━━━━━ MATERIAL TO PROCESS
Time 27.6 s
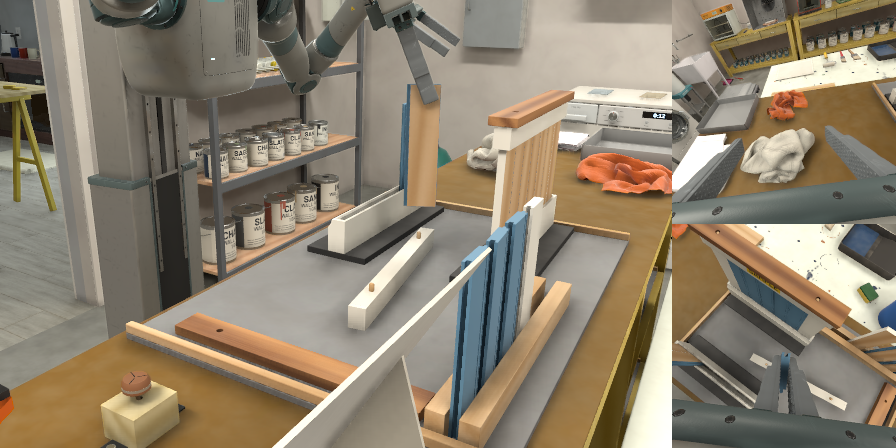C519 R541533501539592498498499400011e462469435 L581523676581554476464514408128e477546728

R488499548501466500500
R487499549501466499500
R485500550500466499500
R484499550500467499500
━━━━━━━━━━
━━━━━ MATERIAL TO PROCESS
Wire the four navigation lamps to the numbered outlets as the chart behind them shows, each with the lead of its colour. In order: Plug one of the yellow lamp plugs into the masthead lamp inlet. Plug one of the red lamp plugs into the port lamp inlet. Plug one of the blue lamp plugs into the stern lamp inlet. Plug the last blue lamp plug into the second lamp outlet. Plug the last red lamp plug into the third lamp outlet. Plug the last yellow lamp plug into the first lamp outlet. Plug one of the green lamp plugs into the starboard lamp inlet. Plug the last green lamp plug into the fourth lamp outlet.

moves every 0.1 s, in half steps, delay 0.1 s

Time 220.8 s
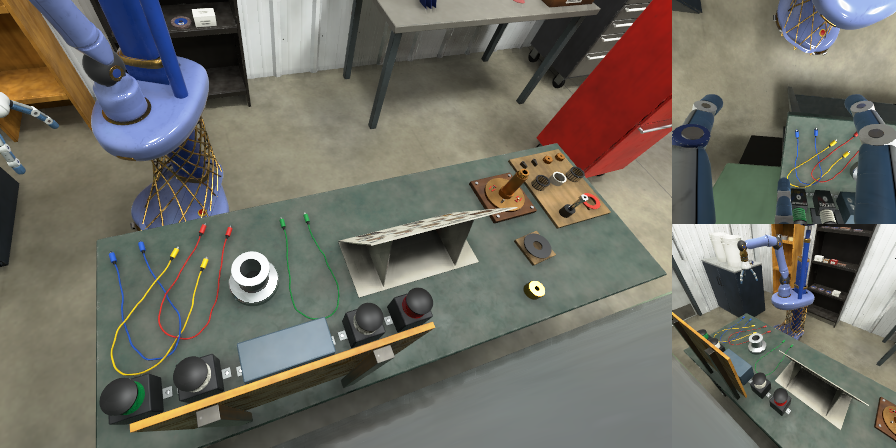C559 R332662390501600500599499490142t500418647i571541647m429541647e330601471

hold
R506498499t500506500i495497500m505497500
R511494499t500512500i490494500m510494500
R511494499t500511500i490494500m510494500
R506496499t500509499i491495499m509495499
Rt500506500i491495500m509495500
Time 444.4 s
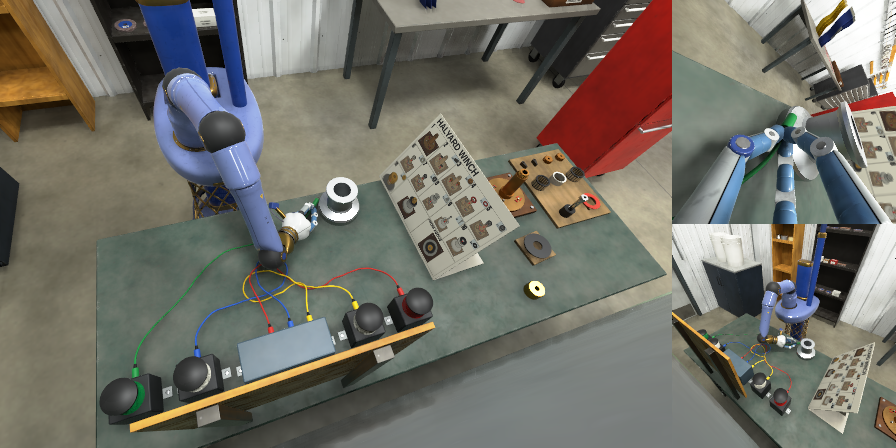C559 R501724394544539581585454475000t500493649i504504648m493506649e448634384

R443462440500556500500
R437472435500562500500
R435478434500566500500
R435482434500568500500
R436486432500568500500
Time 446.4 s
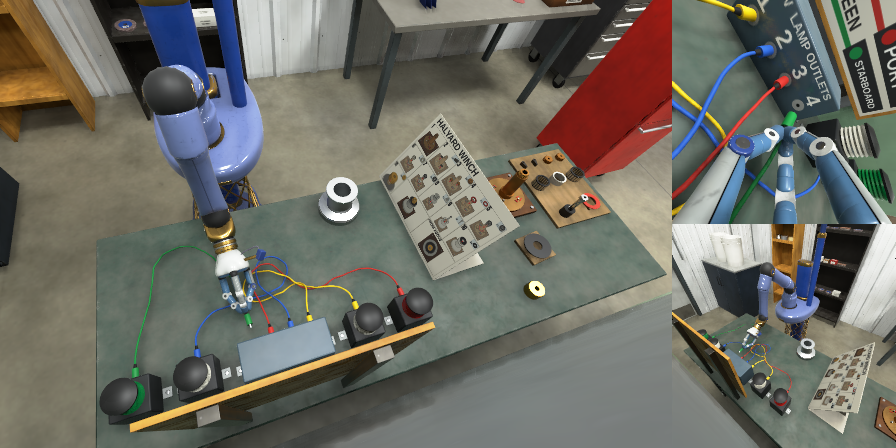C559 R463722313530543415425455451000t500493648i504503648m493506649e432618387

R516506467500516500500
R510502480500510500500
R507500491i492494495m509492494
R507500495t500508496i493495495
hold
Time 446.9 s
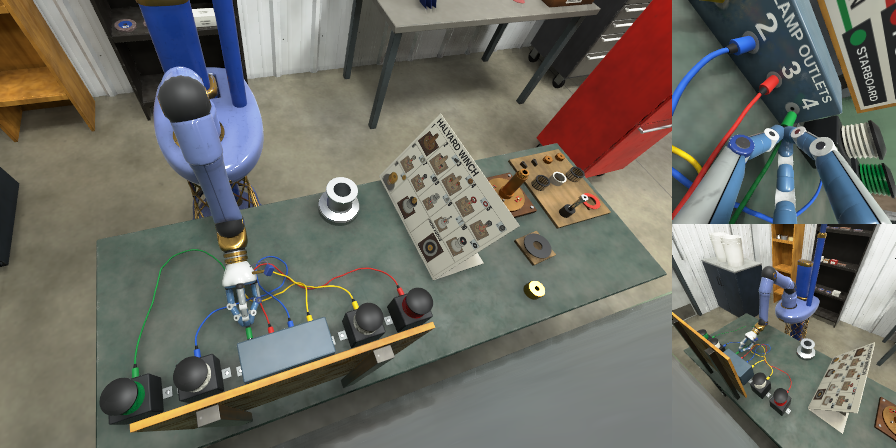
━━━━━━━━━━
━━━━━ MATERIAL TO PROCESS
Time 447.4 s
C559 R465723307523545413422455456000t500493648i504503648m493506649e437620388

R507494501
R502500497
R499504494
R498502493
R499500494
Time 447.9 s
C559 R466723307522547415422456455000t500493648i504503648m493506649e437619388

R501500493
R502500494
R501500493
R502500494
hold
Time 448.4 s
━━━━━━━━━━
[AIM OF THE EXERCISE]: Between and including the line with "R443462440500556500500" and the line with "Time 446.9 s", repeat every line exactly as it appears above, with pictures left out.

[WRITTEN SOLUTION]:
R443462440500556500500
R437472435500562500500
R435478434500566500500
R435482434500568500500
R436486432500568500500
Time 446.4 s
C559 R463722313530543415425455451000t500493648i504503648m493506649e432618387

R516506467500516500500
R510502480500510500500
R507500491i492494495m509492494
R507500495t500508496i493495495
hold
Time 446.9 s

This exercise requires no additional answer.